南極の昭和基地に導入されている植物工場は、試験的にはLED照明を入れているようだが、現在は主に、蛍光灯ランプによる5段の多段式にて、レタス・バジルといった葉野菜を栽培しており、株式会社みらい(現在のMIRAI株式会社、同社は破綻し、別会社へ事業譲渡され事業を継続中)のシステムを採用している。
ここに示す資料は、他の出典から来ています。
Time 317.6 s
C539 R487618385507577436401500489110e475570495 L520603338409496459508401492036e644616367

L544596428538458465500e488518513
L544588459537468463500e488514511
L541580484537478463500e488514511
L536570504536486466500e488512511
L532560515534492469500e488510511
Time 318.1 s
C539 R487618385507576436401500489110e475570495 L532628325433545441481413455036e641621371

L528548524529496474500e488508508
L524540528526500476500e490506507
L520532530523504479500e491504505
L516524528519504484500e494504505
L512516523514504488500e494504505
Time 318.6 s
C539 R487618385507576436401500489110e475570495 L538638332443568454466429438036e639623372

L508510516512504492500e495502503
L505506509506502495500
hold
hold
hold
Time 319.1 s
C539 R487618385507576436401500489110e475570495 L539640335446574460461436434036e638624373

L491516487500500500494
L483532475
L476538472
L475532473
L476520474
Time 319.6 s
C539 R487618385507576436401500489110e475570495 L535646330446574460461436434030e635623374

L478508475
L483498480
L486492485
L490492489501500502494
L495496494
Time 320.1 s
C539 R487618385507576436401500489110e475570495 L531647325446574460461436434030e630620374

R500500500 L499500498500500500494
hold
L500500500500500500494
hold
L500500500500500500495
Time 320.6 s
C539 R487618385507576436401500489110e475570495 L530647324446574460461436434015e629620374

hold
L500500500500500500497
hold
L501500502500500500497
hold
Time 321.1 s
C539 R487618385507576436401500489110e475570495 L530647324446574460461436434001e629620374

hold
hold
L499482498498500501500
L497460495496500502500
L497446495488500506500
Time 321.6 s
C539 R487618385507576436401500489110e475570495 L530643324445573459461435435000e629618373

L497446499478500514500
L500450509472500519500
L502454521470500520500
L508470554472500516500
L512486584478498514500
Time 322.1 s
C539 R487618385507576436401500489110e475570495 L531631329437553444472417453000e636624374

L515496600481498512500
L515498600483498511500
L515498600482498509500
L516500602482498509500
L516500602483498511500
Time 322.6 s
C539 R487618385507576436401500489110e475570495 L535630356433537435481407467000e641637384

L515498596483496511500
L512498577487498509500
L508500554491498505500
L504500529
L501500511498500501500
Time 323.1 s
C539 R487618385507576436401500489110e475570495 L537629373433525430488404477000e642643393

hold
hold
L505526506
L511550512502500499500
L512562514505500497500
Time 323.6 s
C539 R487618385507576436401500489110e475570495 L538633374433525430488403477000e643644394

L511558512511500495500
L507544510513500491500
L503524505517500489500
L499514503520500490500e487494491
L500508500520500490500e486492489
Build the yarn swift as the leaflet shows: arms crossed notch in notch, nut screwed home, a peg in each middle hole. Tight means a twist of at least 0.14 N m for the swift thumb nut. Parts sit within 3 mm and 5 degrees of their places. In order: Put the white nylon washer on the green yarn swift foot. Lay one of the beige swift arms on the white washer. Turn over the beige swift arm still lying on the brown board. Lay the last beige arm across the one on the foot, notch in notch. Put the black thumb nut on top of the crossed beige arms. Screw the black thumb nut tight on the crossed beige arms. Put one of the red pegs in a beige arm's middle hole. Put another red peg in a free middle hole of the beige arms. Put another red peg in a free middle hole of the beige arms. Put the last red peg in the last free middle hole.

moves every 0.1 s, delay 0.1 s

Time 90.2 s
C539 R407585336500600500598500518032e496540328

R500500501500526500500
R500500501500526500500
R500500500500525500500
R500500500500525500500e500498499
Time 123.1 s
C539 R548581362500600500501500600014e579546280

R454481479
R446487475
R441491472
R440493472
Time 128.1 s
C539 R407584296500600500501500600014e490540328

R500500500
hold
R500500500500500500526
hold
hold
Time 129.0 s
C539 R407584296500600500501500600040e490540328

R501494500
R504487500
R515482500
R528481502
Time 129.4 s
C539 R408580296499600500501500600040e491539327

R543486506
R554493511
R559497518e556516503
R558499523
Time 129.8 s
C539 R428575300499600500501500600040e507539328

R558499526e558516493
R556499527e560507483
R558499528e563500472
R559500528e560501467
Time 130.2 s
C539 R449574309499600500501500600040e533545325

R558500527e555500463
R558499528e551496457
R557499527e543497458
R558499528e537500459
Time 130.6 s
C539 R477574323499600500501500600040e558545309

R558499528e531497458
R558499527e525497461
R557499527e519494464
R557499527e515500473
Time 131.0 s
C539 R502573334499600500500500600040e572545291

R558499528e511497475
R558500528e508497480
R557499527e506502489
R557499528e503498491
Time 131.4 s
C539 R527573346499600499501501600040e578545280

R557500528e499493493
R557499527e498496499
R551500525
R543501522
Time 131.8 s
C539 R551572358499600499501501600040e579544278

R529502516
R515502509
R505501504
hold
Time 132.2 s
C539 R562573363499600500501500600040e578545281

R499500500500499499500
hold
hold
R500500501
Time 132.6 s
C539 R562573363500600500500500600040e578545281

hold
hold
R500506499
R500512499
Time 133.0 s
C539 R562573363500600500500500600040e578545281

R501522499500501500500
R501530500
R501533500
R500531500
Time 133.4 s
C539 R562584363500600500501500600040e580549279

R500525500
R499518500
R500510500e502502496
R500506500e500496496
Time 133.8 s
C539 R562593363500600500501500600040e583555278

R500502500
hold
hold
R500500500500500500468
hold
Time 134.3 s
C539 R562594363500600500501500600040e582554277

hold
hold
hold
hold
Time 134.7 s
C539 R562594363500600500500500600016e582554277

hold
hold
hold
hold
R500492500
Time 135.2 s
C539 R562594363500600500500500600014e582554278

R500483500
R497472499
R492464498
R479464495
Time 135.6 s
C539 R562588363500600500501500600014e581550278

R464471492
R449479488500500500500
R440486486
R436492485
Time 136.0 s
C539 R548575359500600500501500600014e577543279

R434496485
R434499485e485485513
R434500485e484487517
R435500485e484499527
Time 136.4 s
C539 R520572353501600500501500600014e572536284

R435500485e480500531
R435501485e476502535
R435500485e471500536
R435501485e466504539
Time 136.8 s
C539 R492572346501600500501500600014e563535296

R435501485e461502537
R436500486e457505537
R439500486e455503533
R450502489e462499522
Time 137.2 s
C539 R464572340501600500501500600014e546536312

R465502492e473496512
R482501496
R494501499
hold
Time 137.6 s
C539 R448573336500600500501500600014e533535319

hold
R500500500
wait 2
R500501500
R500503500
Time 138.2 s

このように南極でも、LEDや蛍光灯ランプを利用して生鮮野菜を栽培する取組みが行われているが、同様の研究が米国でも行われている。
アメリカの研究施設では、トマトなどの果菜類も生産
アメリカの南極基地では、1992年から小型の温室ハウス内にて実験的に葉野菜を栽培してきた。そして最近、基地のリニューアルの際に、アメリカ国立科学財団(National Science Foundation)の支援を受けて、以下の写真のような葉野菜やトマト等の果菜類を基地内で生産している。
※ 米国の南極基地の外観、施設栽培・植物工場による葉野菜生産の様子。黄色は高圧ナトリウムランプを使用しており、丈の高いトマトの試験栽培も行われている。
設備プラントの選択や総合的なコーディネータ・栽培指導は、アリゾナ大学にある植物育成の環境制御部門(CEA)が担当。建設・施工作業は、Sadler Machine Companyが担当しており、公開情報によると、2004年2月に栽培システムを導入している。
今後も南極や宇宙など、特殊環境下にて植物工場が活躍できるシーンも増えることが期待されており、日本や米国だけでなく、中国やロシア等、世界各国での実証試験が進められている。